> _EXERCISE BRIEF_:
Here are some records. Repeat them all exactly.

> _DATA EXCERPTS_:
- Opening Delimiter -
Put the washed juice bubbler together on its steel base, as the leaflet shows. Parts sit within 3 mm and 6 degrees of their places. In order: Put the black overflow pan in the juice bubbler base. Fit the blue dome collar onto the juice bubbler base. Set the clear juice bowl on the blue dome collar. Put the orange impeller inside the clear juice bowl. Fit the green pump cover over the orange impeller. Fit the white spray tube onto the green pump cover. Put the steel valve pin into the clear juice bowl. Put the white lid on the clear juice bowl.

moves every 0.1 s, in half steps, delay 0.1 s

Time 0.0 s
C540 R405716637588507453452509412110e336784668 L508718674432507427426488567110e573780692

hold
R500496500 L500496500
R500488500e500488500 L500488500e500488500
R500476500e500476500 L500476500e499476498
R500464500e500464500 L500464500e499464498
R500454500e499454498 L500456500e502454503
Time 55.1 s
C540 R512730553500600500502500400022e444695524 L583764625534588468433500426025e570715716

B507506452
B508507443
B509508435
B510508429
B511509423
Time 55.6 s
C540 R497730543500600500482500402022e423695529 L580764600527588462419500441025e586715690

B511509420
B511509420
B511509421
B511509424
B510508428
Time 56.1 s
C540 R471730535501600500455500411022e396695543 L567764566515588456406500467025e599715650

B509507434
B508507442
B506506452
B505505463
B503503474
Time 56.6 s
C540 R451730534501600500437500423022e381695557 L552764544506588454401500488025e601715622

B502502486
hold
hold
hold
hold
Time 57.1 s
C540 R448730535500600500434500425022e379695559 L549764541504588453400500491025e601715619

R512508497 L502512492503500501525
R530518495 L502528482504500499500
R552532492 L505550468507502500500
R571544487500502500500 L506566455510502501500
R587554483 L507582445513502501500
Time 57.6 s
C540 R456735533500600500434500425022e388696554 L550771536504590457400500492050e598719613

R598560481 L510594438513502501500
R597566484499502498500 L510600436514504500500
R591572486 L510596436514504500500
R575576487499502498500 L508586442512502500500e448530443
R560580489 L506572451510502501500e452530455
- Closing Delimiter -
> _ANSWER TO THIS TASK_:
Put the washed juice bubbler together on its steel base, as the leaflet shows. Parts sit within 3 mm and 6 degrees of their places. In order: Put the black overflow pan in the juice bubbler base. Fit the blue dome collar onto the juice bubbler base. Set the clear juice bowl on the blue dome collar. Put the orange impeller inside the clear juice bowl. Fit the green pump cover over the orange impeller. Fit the white spray tube onto the green pump cover. Put the steel valve pin into the clear juice bowl. Put the white lid on the clear juice bowl.

moves every 0.1 s, in half steps, delay 0.1 s

Time 0.0 s
C540 R405716637588507453452509412110e336784668 L508718674432507427426488567110e573780692

hold
R500496500 L500496500
R500488500e500488500 L500488500e500488500
R500476500e500476500 L500476500e499476498
R500464500e500464500 L500464500e499464498
R500454500e499454498 L500456500e502454503
Time 55.1 s
C540 R512730553500600500502500400022e444695524 L583764625534588468433500426025e570715716

B507506452
B508507443
B509508435
B510508429
B511509423
Time 55.6 s
C540 R497730543500600500482500402022e423695529 L580764600527588462419500441025e586715690

B511509420
B511509420
B511509421
B511509424
B510508428
Time 56.1 s
C540 R471730535501600500455500411022e396695543 L567764566515588456406500467025e599715650

B509507434
B508507442
B506506452
B505505463
B503503474
Time 56.6 s
C540 R451730534501600500437500423022e381695557 L552764544506588454401500488025e601715622

B502502486
hold
hold
hold
hold
Time 57.1 s
C540 R448730535500600500434500425022e379695559 L549764541504588453400500491025e601715619

R512508497 L502512492503500501525
R530518495 L502528482504500499500
R552532492 L505550468507502500500
R571544487500502500500 L506566455510502501500
R587554483 L507582445513502501500
Time 57.6 s
C540 R456735533500600500434500425022e388696554 L550771536504590457400500492050e598719613

R598560481 L510594438513502501500
R597566484499502498500 L510600436514504500500
R591572486 L510596436514504500500
R575576487499502498500 L508586442512502500500e448530443
R560580489 L506572451510502501500e452530455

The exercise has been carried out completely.